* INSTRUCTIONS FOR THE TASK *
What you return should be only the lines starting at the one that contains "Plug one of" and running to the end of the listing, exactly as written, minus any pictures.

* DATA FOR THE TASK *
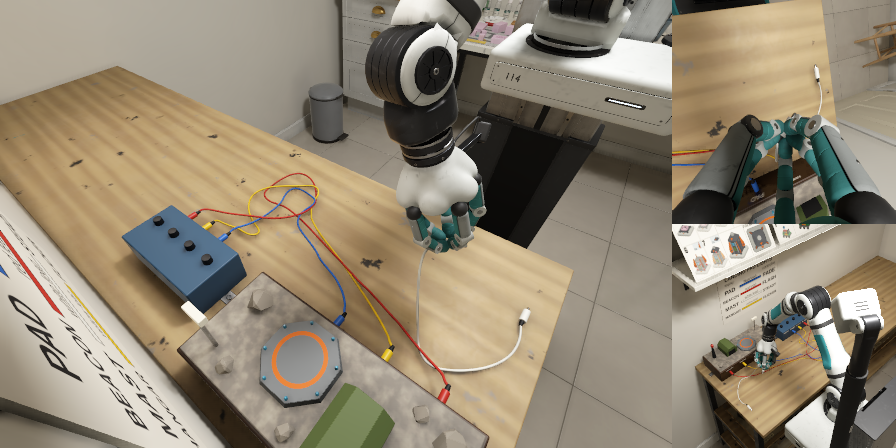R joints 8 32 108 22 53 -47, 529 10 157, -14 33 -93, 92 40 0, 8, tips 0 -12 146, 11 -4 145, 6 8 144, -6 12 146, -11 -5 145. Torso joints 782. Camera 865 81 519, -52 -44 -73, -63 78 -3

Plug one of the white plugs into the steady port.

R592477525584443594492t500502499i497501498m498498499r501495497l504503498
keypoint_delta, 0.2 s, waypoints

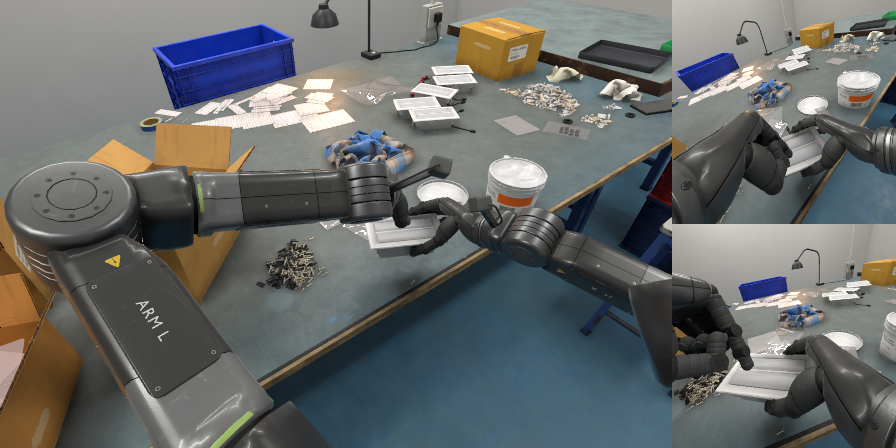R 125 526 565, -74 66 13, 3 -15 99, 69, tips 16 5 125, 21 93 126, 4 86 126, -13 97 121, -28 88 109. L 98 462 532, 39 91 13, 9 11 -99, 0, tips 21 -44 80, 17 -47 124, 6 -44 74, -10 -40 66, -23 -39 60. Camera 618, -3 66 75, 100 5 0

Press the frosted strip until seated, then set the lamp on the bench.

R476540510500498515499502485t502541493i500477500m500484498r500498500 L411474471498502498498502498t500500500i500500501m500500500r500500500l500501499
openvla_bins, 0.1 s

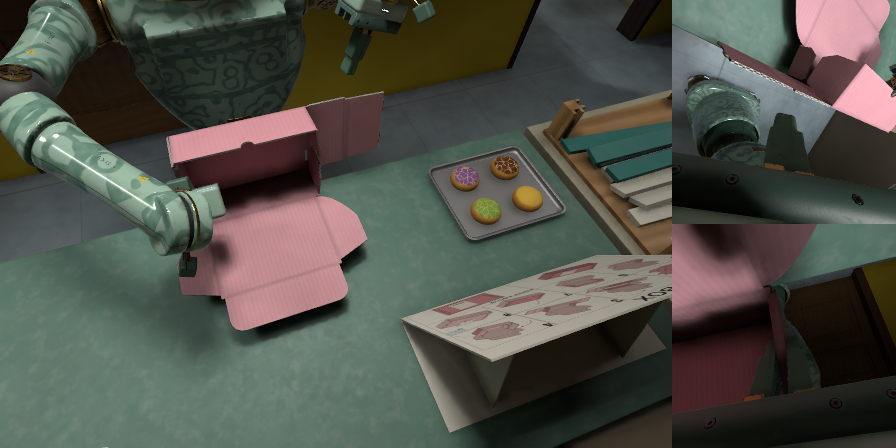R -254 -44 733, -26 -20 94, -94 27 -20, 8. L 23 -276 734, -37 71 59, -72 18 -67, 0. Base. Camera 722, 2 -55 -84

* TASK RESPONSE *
Plug one of the white plugs into the steady port.

R592477525584443594492t500502499i497501498m498498499r501495497l504503498
keypoint_delta, 0.2 s, waypoints

R 125 526 565, -74 66 13, 3 -15 99, 69, tips 16 5 125, 21 93 126, 4 86 126, -13 97 121, -28 88 109. L 98 462 532, 39 91 13, 9 11 -99, 0, tips 21 -44 80, 17 -47 124, 6 -44 74, -10 -40 66, -23 -39 60. Camera 618, -3 66 75, 100 5 0

Press the frosted strip until seated, then set the lamp on the bench.

R476540510500498515499502485t502541493i500477500m500484498r500498500 L411474471498502498498502498t500500500i500500501m500500500r500500500l500501499
openvla_bins, 0.1 s

R -254 -44 733, -26 -20 94, -94 27 -20, 8. L 23 -276 734, -37 71 59, -72 18 -67, 0. Base. Camera 722, 2 -55 -84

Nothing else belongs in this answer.